このように、歴史と先進性を併せ持つ都田町・新都田エリアは、浜松の北の副都心として、これからも大いに発展が期待できそうです。
※参考文献:「わが町文化誌 都田風土記」

九重太鼓のパフォーマンス

九重太鼓のパフォーマンス

 

教え子のために殉職した伝説のスーパーティーチャー
河西 哲英 訓導(都田小)

自らの命を犠牲に児童を守った河西哲英訓導

自らの命を犠牲に児童を守った河西哲英訓導

天浜線都田駅のすぐ近くに位置する浜松市立都田小学校。地域の子どもたちの大半が通うこの小学校では、自らの命を犠牲にして教え子を救った「伝説のスーパー教師」の偉業が長く語り継がれています。その教師の名は河西哲英。都田小の訓導(旧制小学校の正式教員、現在の教諭)を務めていた河西は、昭和2年(1927年)5月3日の都田川氾濫の際、一人の女子児童を救助しようとして濁流に呑まれ、帰らぬ人となりました。

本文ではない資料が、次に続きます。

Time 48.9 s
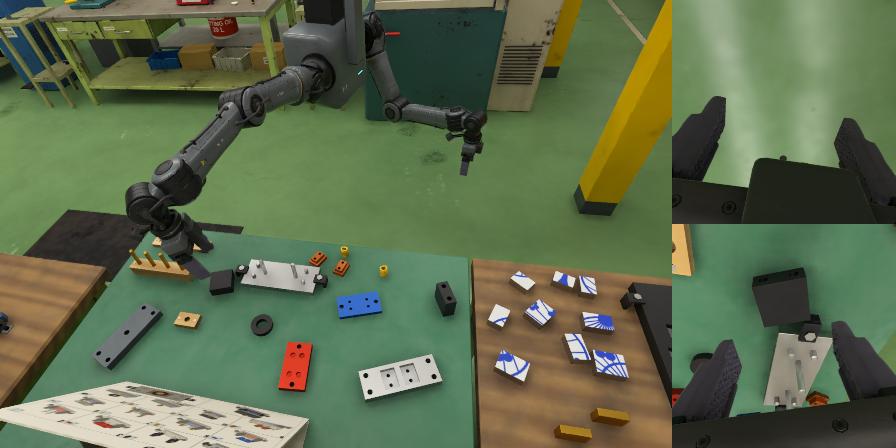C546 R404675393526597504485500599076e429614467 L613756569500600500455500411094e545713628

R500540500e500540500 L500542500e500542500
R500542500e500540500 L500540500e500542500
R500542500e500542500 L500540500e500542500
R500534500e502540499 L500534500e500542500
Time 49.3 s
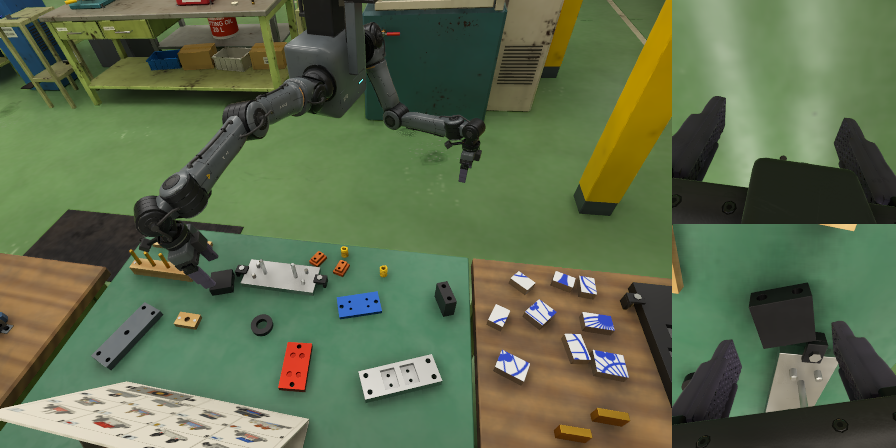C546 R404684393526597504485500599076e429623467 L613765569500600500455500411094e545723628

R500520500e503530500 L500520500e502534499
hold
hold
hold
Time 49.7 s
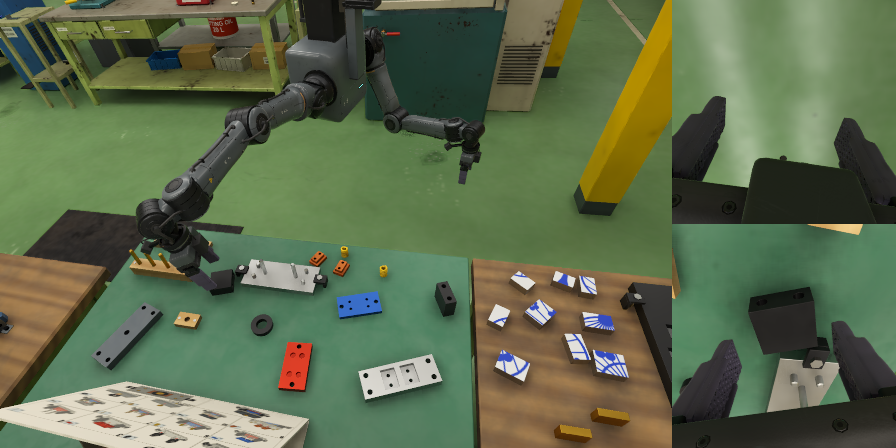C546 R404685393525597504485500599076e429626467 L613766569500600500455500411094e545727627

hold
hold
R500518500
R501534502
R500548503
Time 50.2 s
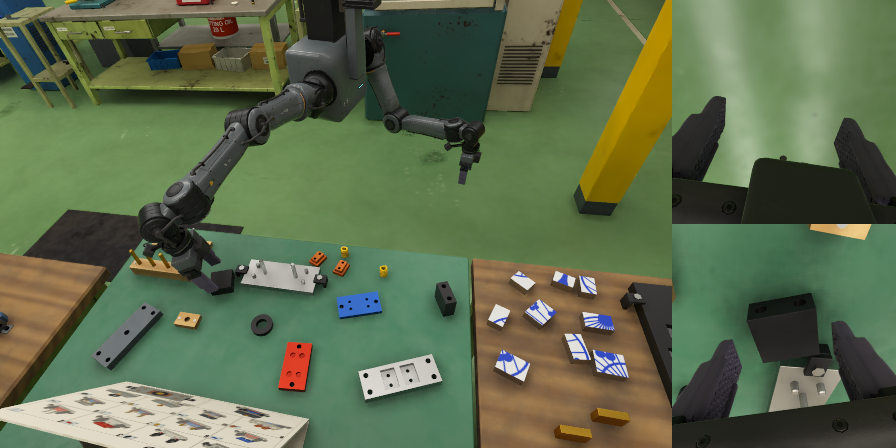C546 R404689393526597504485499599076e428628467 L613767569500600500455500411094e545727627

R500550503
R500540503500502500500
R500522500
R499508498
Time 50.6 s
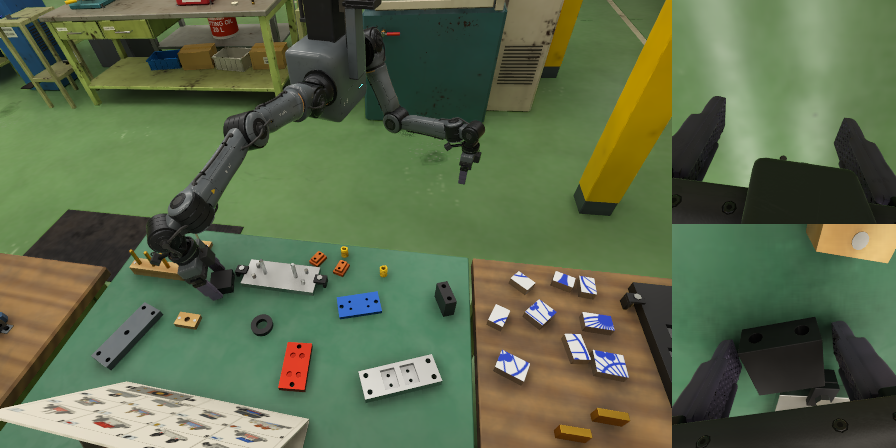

その日の早朝、夜来の雨のため都田川は刻々と増水。危険を察した校長は授業を午前九時半頃に中止し、職員を手分けして児童に付き添わせ、各方面に帰宅させることにしました。この時、河西訓導は東部方面の責任者として児童たちの先頭に立ち、県道を東に向かいます。道路の北側には川からあふれた濁流が恐ろしい勢いで流れ込んでいましたが、児童たちは手をつないで列を組み、足元に注意しながら帰宅を急いでいました。
すると、一人の女子児童が足元の激しい流れに目がくらみ、県道北の濁流に転落。これを見た河西訓導はすぐさま水に飛び込み、流された女子児童を抱きかかえて、泳いで道路側に戻ろうとしたのです。しかし水勢に押し流されて戻れず、やむなく流れに従って対岸に渡ろうとしました。そして、もう少しで対岸にたどり着くと思われた瞬間。河西訓導の姿は急に見えなくなりました。
河西訓導の後を追って別の先生も泳いでおり、その先生が女子児童を無事救助したものの、河西訓導は見つかりません。急報を受けた校長は消防団に出動を要請し、村人たちも総出で必死に捜索しましたが、当日の昼頃、河西訓導は変わり果てた姿となって発見されました。
まだ三十六歳の若さでした。

河西訓導の偉業を称える石碑

河西訓導の偉業を称える石碑

自らの危険を顧みず、身を捨てて児童の命を守った河西訓導。その勇敢な行動は地域の人々の心を打ち、約100年後の現在も地域の恩人として称賛されています。都田小には「河西訓導殉職之碑」が建立され、毎年5月3日の命日に児童たちによる碑への献花式が行われます。この日は、都田小の全校児童、PTA役員、地域の代表が式に参列。河西訓導の遺徳を偲び、命を大切にすることを誓う日としています。また毎年4月中旬には、6年生の児童が「河西先生物語」と題する紙芝居を作成。これを2~5年生の下級生に対して読み聞かせることで、命の大切さを代々の児童に伝えています。